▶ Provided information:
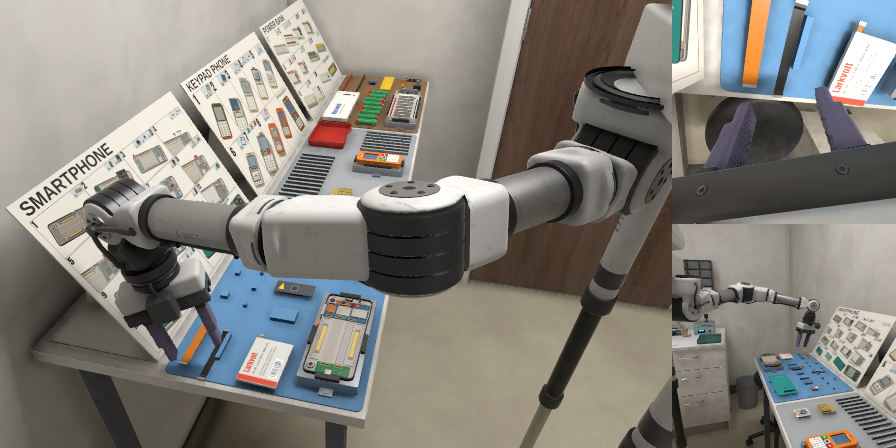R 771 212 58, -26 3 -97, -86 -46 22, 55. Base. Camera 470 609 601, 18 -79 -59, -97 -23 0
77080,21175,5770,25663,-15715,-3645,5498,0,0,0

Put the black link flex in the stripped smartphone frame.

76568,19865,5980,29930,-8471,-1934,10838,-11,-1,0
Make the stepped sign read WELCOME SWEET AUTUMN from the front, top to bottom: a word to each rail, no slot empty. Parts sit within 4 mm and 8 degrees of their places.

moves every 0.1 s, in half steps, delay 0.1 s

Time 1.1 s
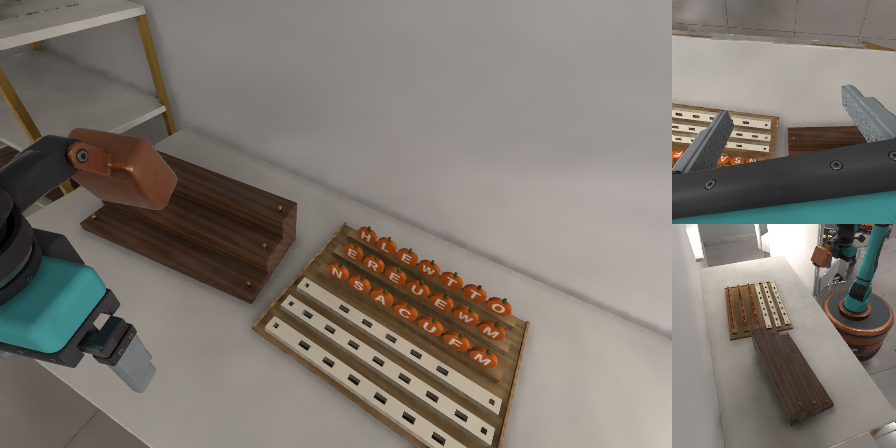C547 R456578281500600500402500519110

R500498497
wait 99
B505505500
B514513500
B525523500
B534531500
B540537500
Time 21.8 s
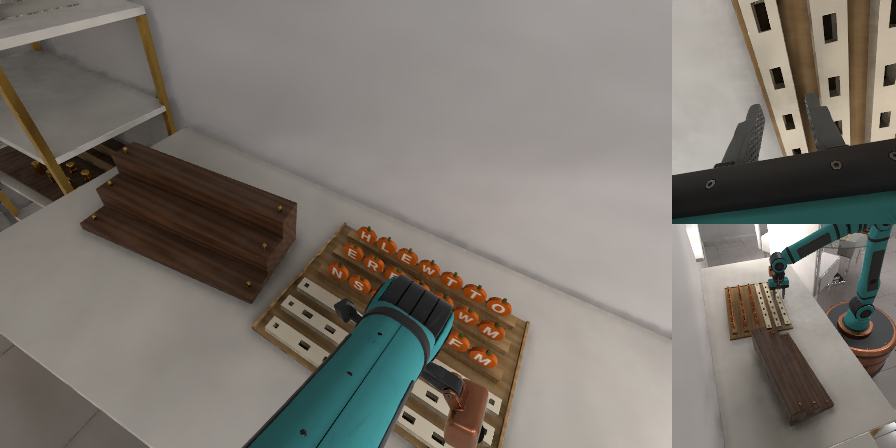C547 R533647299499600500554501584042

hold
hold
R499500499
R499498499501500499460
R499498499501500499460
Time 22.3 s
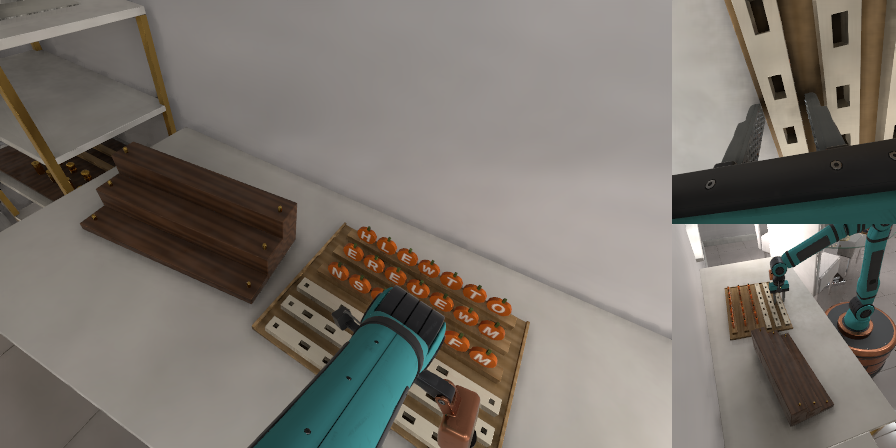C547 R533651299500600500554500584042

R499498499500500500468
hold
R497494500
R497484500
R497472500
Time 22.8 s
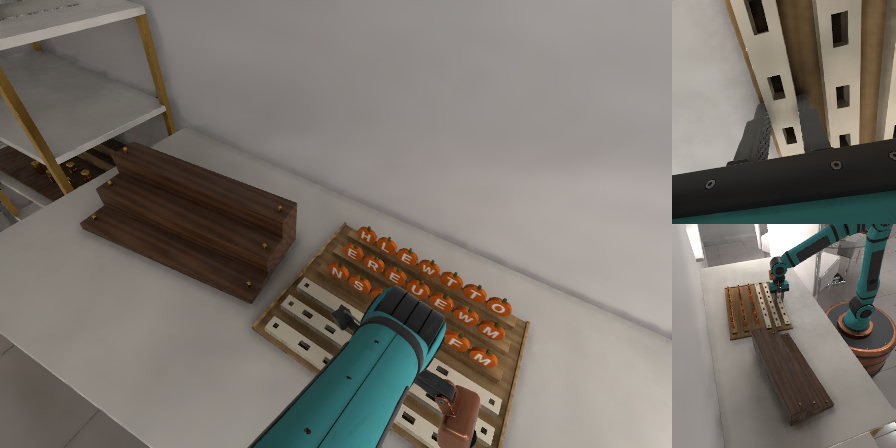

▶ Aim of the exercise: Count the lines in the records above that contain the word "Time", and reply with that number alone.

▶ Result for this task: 4